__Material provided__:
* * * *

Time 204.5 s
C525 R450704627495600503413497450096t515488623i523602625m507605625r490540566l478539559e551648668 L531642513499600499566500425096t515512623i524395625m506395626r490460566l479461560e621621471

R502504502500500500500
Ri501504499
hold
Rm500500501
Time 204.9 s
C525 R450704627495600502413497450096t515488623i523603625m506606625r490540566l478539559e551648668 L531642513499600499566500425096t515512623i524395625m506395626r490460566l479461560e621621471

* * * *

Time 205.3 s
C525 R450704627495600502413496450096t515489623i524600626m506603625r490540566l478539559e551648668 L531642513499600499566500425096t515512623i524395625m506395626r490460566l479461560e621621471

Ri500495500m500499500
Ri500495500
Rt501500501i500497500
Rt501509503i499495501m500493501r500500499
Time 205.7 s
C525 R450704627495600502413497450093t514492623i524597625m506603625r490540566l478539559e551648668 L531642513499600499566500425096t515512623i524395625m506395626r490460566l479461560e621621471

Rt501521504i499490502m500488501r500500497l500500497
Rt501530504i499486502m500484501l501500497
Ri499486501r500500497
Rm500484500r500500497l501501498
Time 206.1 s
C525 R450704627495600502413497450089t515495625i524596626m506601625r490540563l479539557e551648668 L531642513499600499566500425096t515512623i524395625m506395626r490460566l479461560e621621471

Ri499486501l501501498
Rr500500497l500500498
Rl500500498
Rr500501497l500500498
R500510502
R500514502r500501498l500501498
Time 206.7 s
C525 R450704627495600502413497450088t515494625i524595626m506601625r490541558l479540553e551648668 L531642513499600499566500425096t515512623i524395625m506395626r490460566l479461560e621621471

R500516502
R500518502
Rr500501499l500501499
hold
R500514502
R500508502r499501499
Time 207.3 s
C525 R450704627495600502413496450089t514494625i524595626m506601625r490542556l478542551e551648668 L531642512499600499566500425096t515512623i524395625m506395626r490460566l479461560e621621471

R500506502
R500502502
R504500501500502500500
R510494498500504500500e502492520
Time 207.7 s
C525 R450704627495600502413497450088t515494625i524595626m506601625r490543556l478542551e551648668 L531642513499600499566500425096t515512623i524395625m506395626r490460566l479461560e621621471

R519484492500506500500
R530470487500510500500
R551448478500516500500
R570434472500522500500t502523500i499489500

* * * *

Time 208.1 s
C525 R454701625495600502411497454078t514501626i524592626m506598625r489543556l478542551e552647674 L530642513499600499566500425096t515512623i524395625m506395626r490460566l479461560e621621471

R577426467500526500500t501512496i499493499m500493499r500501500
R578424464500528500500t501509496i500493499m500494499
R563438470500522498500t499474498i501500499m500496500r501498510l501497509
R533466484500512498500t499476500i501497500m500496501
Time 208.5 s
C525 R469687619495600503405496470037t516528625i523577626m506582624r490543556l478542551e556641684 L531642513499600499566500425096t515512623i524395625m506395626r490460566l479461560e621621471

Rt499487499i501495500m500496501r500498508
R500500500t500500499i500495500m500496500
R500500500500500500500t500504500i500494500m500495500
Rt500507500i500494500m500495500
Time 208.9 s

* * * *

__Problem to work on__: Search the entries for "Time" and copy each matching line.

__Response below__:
Time 204.5 s
Time 204.9 s
Time 205.3 s
Time 205.7 s
Time 206.1 s
Time 206.7 s
Time 207.3 s
Time 207.7 s
Time 208.1 s
Time 208.5 s
Time 208.9 s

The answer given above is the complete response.